我忍不住用怨毒的目光瞪著他,因為憤怒而氣息不穩。他被我這態度惹得惱怒,俯首看著我,忍著怒火道:“你到底要我怎麼樣,烽火戲諸侯麼?”
烽火戲諸侯?這種事情顧且行乾的出來,但是我沒有興趣。而且我不要他怎麼樣,我想要的會用自己的方法,容祈和他教過我的辦法,自己討回來!
“我累了。”我轉身離去,他沒有管我。我不確定自己來見他這趟是為了什麼,大約是來探探他的底,畢竟有孩子就不一樣了,儘管我不想,可是現在我還是要儘量抓住他對我的那份心思。
哎……我開始有點厭惡自己了。
回到公主府的時候,剛下馬車便有陌生男子走來,低聲道:“主人要見你。”
他的主人是甘霖,我在一間酒肆見到甘霖,我們閒閒地對飲,我知道他一直在觀察我。我有些不自在,放下手中的杯子,正色道:“小叔,我有個問題。”
甘霖用波瀾不驚的目光看著我,示意我說下去。
我道:“小叔對皇位難道真的沒有想法?”頓了頓,我進一步試探道:“它——本來就該是你的。”
甘霖皇叔的眼底閃過一抹笑意,我無法參透其中的意思。他並未回答我說什麼,說道:“家母有些事情差我回去,我這趟是同你辭行。原本我還有些不放心,不過看你現在這個樣子,大約無需我操心什麼了。”
“小叔什麼意思?”
甘霖皇叔笑而不語,我一直無法看透這個人,卻只在這幾句話裡,就讓他摸了個清楚。後來我才知道,他早就看出我要對付顧且行那份心思,而他曾經答應父皇,會適當地幫顧且行添些磨礪,如今由我來動手,卻是無需他費腦筋了。

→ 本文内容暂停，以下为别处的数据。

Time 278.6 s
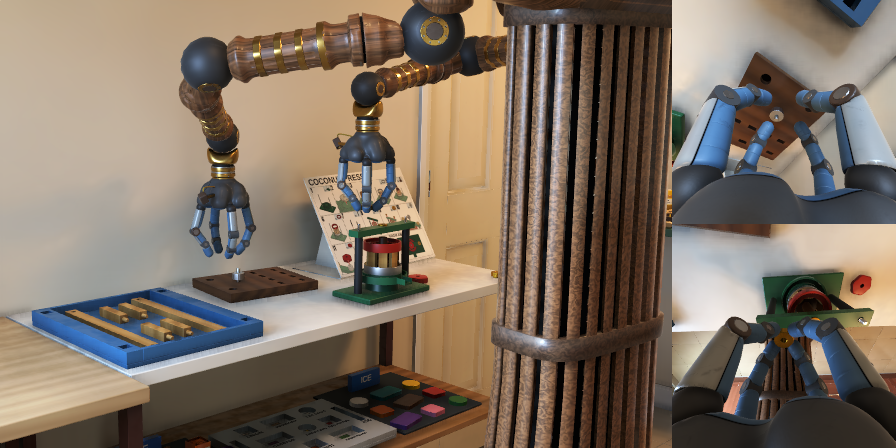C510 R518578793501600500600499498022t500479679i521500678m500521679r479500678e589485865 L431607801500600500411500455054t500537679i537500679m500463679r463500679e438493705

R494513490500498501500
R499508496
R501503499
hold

他沒有什麼要同我交代的,準備離去時,我忽然問道:“不知小叔的母親是?”
我雖然從父皇口中確認了甘霖皇叔的身份,但卻不知道他是顧景痕先皇同誰生下的兒子,這麼多年流落在外,不送回宮中又是什麼用意。
他勾唇一笑,“酒仙子,賀拔醉柔。”
我身子一震,那不是先皇所愛的女子麼,不是說她嫁去了漠北,不足半年就油盡燈枯了麼,怎麼……

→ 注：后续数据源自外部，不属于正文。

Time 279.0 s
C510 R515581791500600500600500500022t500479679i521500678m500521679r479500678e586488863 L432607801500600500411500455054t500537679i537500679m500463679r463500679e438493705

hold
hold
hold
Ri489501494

“小丫頭,很多事情並不是你聽來如何就如何,尤其是在帝王家,你若是無法完全明辨是非,只消將他們看成團漿糊,知道個大概顏色就可以了。”
我聽不懂,我覺得他就是故意把話說的雲裡霧裡,也沒打算讓我聽懂。
兩日後,宮中傳來消息,皇后陳畫橋——流產了。